Die FDP hat ihre zwei Bundesratssitze im Trockenen. Der 62-jährige Tessiner Cassis wurde am Mittwoch mit 167 von 239 gültigen Stimmen gewählt und übertraf damit das absolute Mehr klar. Der Sprengkandidat der Grünen, der Freiburger Nationalrat Gerhard Andrey, holte 59 Stimmen.

Cassis erhielt deutlich mehr Stimmen als vor vier Jahren, als ihn die Grünen mit der Bernerin Regula Rytz aus dem Amt drängen wollten. Damals machte Cassis 145 von 238 gültigen Stimmen. Rytz erhielt 82 Stimmen.

Die Wahl der zweiten Freisinnigen im Bundesrat, Karin Keller-Sutter, war ebenfalls ungefährdet. Die St. Gallerin erhielt 176 von 224 gültigen Stimmen und kann damit für vier weitere Jahre mitregieren. Die Grünen hatten unmittelbar vor der Wahl durchblicken lassen, dass sie Keller-Sutters Sitz nicht angreifen würden.

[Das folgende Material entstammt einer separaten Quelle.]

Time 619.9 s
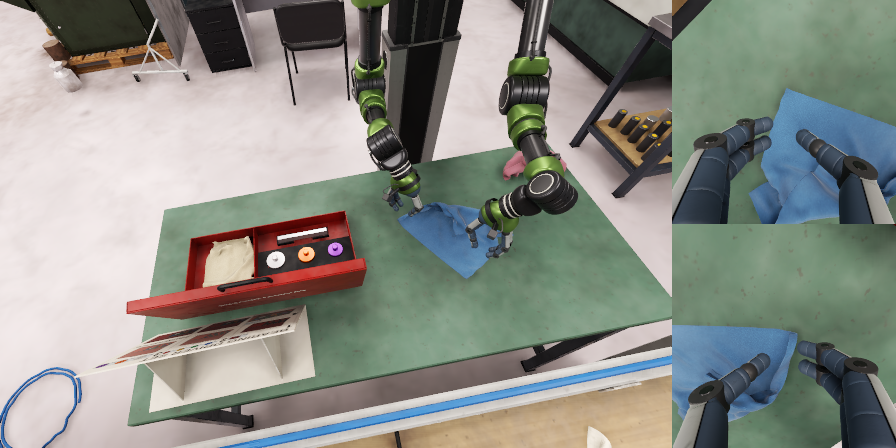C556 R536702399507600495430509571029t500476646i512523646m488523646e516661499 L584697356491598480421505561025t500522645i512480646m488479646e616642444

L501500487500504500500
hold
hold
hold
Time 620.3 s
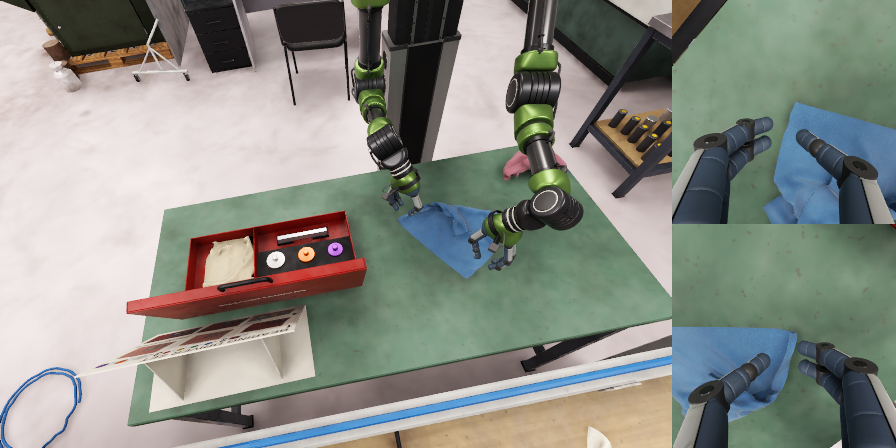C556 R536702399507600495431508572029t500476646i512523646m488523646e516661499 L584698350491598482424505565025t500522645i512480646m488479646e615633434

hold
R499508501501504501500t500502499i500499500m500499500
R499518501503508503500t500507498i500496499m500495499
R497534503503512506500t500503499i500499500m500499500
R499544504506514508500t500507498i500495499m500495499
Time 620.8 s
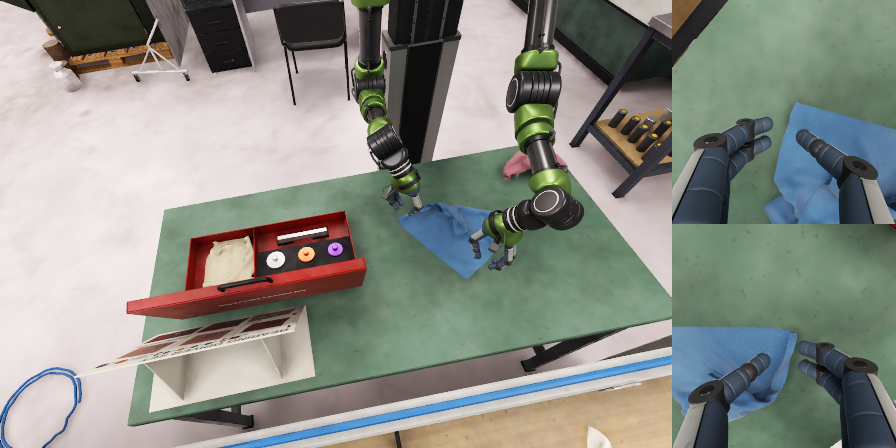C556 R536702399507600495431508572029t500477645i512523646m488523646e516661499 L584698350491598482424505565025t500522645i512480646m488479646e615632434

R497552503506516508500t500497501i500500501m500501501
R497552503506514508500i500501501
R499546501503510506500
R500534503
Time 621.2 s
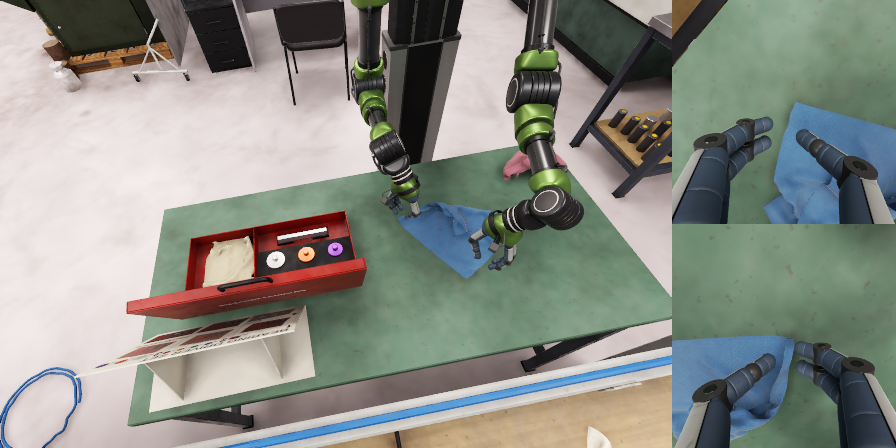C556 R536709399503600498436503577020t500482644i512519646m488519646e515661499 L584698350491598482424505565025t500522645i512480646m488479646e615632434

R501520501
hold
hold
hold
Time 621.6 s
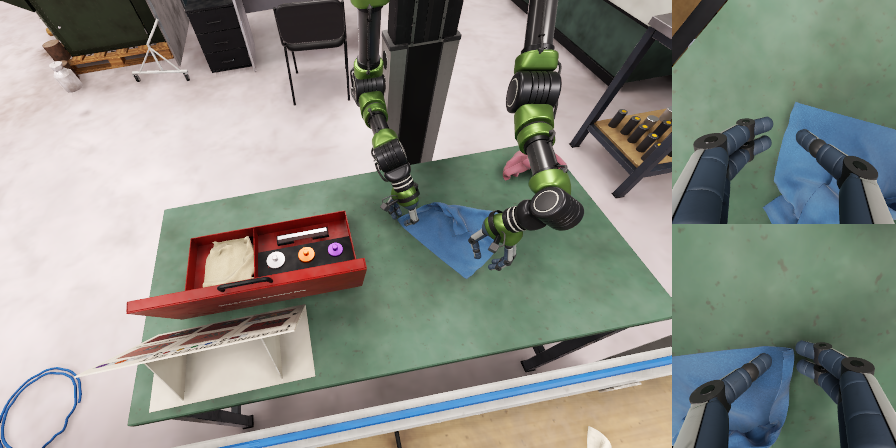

In der jüngeren Geschichte schafften alle bisherigen Bundesräte, die nicht abgewählt wurden, eine Wiederwahl jeweils im ersten Wahlgang.

Grüne äusserten sich enttäuscht

Die Grünen äusserten sich nach dem missglückten Angriff enttäuscht. Das Machtkartell der Regierungsparteien werde mit diesem Resultat bekräftigt, sagte Margot Chauderna, Co-Präsidentin der Jungen Grünen Schweiz, nach der Verkündung der Resultate zur Nachrichtenagentur Keystone-SDA in Bern. Das Parlament habe Angst vor Veränderungen.

Wer im Einzelnen den 47-jährigen Andrey beim Angriff auf den FDP-Sitz unterstützte, war unklar. Bundesratswahlen sind geheim.

Im Vorfeld hatte aber die SP-Fraktion erklärt, nur eine Minderheit werde Andrey unterstützen, um die bürgerliche Mehrheit in der Regierung zu sprengen. Eine Mehrheit bei den Sozialdemokraten hielt die Kandidatur der Grünen für chancenlos. Sie befürchtete, eine Unterstützung für Andrey könnte dazu missbraucht werden, bei der Ersatzwahl am Schluss der SP zu schaden und damit der Linken.

Auch die GLP-Fraktion teilte im Vorfeld mit, dass ein Teil der Fraktion Andrey statt Cassis wählen werde.

Die SVP und die Mitte dagegen wollten an der parteipolitischen Zusammensetzung des Bundesrats nichts ändern. Die Parteien hatten vor den Wahlen erklärt, keine bisherigen Bundesräte abwählen zu wollen.

Sechster Versuch

Die Fraktion der Grünen hatte im Herbst Andrey nominiert, um bei den Gesamterneuerungswahlen für die Regierung einen der beiden FDP-Sitze im Bundesrat anzugreifen. In den Augen der Grünen ist die Zauberformel - je zwei Sitze für SVP, SP und FDP sowie einer für die Mitte - nicht mehr zeitgemäss. Die FDP sei in der siebenköpfigen Landesregierung übervertreten, befanden sie.

Bislang haben die Grünen insgesamt sechsmal versucht, einen Sitz in der Landesregierung zu ergattern, immer vergeblich. Ihre erste offizielle Kandidatur für einen Bundesratssitz lancierten die Grünen im Jahr 2000. Damals ging es um die Nachfolge von SVP-Bundesrat Adolf Ogi.